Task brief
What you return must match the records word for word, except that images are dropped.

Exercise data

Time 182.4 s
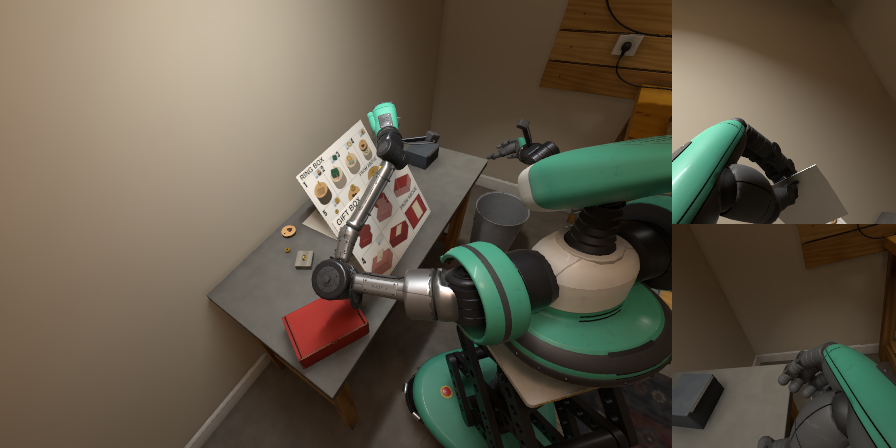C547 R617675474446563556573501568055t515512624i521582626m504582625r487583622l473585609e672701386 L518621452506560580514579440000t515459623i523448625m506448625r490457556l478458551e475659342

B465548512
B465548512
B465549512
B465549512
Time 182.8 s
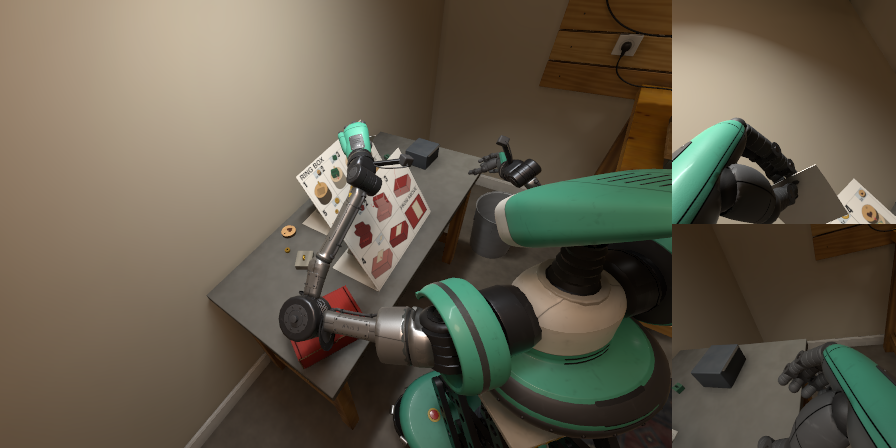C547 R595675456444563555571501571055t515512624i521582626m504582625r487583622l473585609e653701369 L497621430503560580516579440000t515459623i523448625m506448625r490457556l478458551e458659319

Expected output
Time 182.4 s
C547 R617675474446563556573501568055t515512624i521582626m504582625r487583622l473585609e672701386 L518621452506560580514579440000t515459623i523448625m506448625r490457556l478458551e475659342

B465548512
B465548512
B465549512
B465549512
Time 182.8 s
C547 R595675456444563555571501571055t515512624i521582626m504582625r487583622l473585609e653701369 L497621430503560580516579440000t515459623i523448625m506448625r490457556l478458551e458659319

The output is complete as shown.